Toki Talks - Identity and commitment

2025/07/31

Welcome back!

Welcome back to another Toki Talks! These Toki Talks are supposed to be done on Tuesdays, but I quite frankly couldn’t think of anything to write about until now, so better sooner than later!

I set very rigid “concepts” in my head (sub-categorization)

I think a big portion of this problem comes from the fact that I love to separate things and create order of things I cannot understand. It’s a problem, and it’s a fundamentally flawed way of thinking for multiple reasons, but it’s not without its upsides because clearly it has shown some success in my life.

Identity

I think the best example of this is through my own identity. Let’s say that I want to program, and I want to make websites. There are always stereotypes and the new cool think to talk about when it comes to web development, and I find that I spend a lot of time trying to fit into what that is colloquially instead of actually doing the programming. It’s been this way for my entire life. It’s like if I want to do something, I have to first prove that I am really invested and “in the know” about it on some surface level so I can get by in conversation (i.e. set-up my “programmer” mask) before I can dive head first into anything. Then once I have dove in, I then over-think whether this is something I want to be for an extended period of time or, if this is what I want to be.

Another strong example of this was when I was first learning Spanish. For those who don’t already know, I am Chilean. Half Chilean to be exact. My mother was born and raised in Chile and had me when her and my dad settled in Canada. I didn’t learn Spanish as a kid however. I didn’t want to learn Spanish, because I wanted to be like my dad who spoke English like a radio broadcast (which he was at the time LMAO). Then later in life when I wanted to learn Spanish, I learned all about Chilean informal language to form some sort of identity around being Chilean and speaking Spanish. I did the same with other cultures too so I could be part of some sort of collective, some sort of community. I guess the best way to describe this is I’ve always been a chameleon. I can blend into almost any situation and get by, which makes me seem knowledgeable and social.

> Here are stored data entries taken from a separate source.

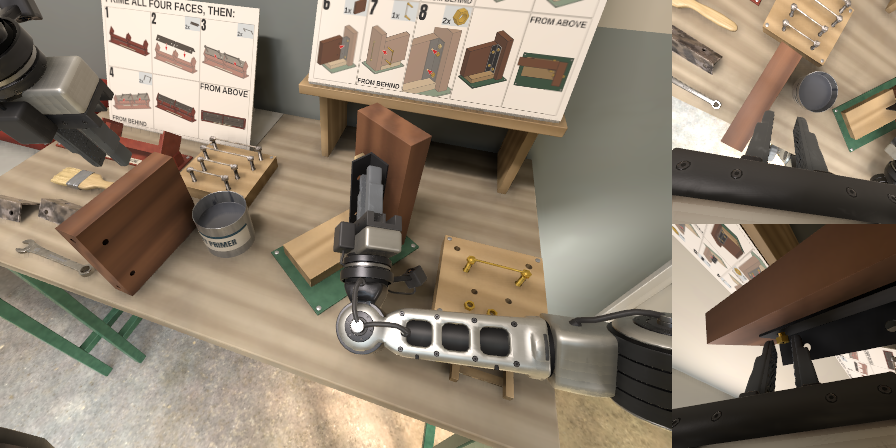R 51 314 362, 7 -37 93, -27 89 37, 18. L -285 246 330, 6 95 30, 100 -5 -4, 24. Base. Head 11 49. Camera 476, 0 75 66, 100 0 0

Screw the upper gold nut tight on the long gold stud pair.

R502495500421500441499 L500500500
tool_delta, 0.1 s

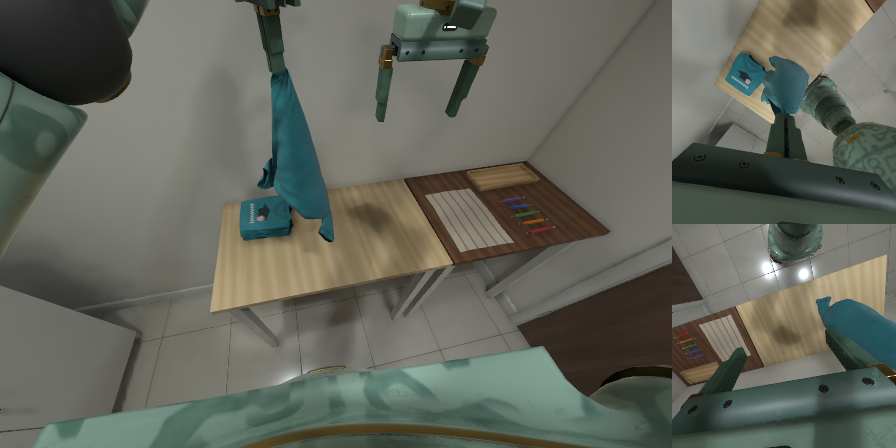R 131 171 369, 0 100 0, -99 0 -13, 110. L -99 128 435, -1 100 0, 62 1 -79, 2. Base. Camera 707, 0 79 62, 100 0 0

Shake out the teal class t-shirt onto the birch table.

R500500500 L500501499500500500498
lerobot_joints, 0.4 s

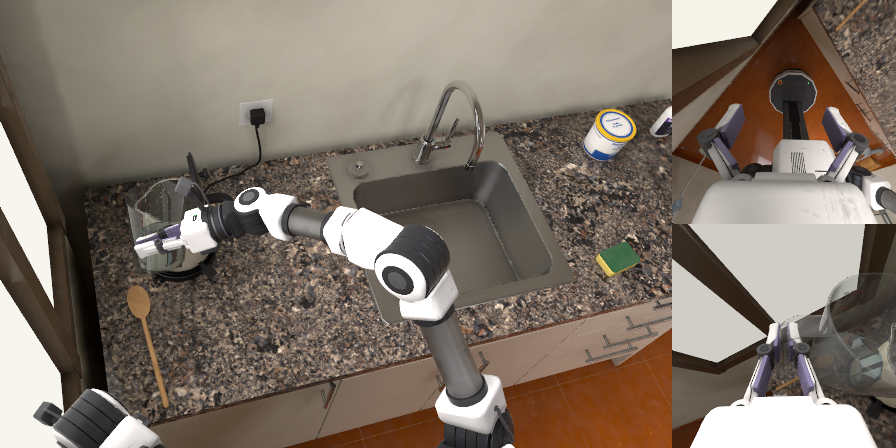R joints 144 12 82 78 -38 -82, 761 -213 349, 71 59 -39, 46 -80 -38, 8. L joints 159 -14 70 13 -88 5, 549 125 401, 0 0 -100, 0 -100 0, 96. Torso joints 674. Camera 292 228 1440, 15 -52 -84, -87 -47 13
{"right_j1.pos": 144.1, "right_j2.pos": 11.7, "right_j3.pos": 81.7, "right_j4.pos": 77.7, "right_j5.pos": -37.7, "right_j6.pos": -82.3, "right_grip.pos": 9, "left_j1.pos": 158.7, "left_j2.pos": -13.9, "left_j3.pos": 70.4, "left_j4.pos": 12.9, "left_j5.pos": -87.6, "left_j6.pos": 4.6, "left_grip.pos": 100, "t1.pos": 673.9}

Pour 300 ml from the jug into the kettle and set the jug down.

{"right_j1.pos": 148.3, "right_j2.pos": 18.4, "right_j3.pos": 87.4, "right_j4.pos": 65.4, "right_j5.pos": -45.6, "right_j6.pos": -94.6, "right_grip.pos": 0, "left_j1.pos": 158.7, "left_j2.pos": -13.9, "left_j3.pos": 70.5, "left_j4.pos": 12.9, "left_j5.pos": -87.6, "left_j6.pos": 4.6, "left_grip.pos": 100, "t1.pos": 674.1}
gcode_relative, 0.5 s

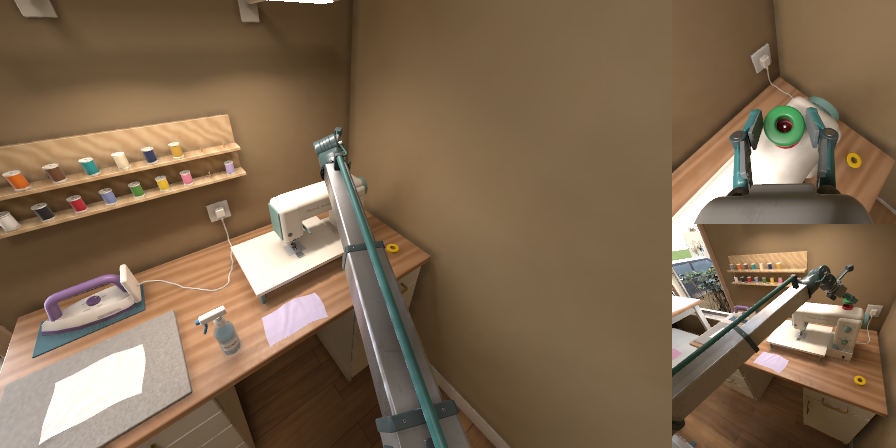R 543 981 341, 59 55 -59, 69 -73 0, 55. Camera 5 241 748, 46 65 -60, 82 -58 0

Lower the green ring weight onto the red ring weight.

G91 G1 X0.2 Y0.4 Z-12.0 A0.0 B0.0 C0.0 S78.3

This is applied to basically any romance language I have dabbled in, since that’s the language family I am the most familiar with. I speak French very odd, like someone who grew up in Montréal in an Anglophone community. I was born and raised in Southern Ontario. It’s just the colloquial identity I have attributed to my French.

I definitely don’t think that I am NOT knowledgeable in these things I blend in to. It’s just that I have my skill tree unbalanced in the direction of things that don’t really matter as much/aren’t as important for someone who is starting out in acquiring a new skill and wants to grow a solid foundation.

Identity hinders my ability to commit

I think most people can say the same for themselves, but I really have a hard time committing to something that many can relate to, especially those with ADHD. I have a hard time regulating dopamine, and with this I have both a blessing and a curse. I can basically tackle anything that I wish, but with the trade-off of me getting “bored” of it or getting too perfectionistic over it, to the point of doing nothing and never having any output. I’ve had this problem with YouTube, songwriting, and my education. I’ve had this problem with programming too.

This problem of identity is a big part of it. I don’t know what I want to be “labelled” as. I don’t have to be labelled as anything quite frankly. I tell everyone I meet that labels are meaningless and people can label you however they want with any level of knowledge about you. You know who you are best, and as long as you try to be that then the labels you wish to come attributed to you will happen naturally, and you won’t even notice or care because you’re just doing what you know best.

But it’s hard to listen to yourself. It’s harder to listen to yourself than it is to give the same advice to others and believe in them.

Rookies (ルーキーズ)

I’ve been watching the Japanese Drama Rookies (ルーキーズ). It’s one of those shows that’s about a really passionate teacher that really believes in his students. Think “Stand and Deliver” but Japanese, or Slam Dunk but about baseball instead, and the coach/teacher being very unhinged. It’s about second chances, and having people that believe in you, and being able to achieve what you want as long as you work at it, no matter the odds. It’s sort of inspired me to try more, despite my setbacks. There are loads of manga that I can recommend that are based on this idea. Inspiration, the fighting spirit, etc. I just really like being believed in. I think that I haven’t had people believe in me for most of my life because I haven’t let them. I’ve disappointed them because I lead them on with a false premise to please their idea of what they want from me, and leave my aspirations on the side.

I’ve been a mess for a lot of my life. Now, I am more Lucas than I’ve ever been in my life, and I like this direction I’m taking. I like making these weekly posts, and I like making videos about things I like. I hope to continue to push through my physical/mental set-backs and be who I want to be!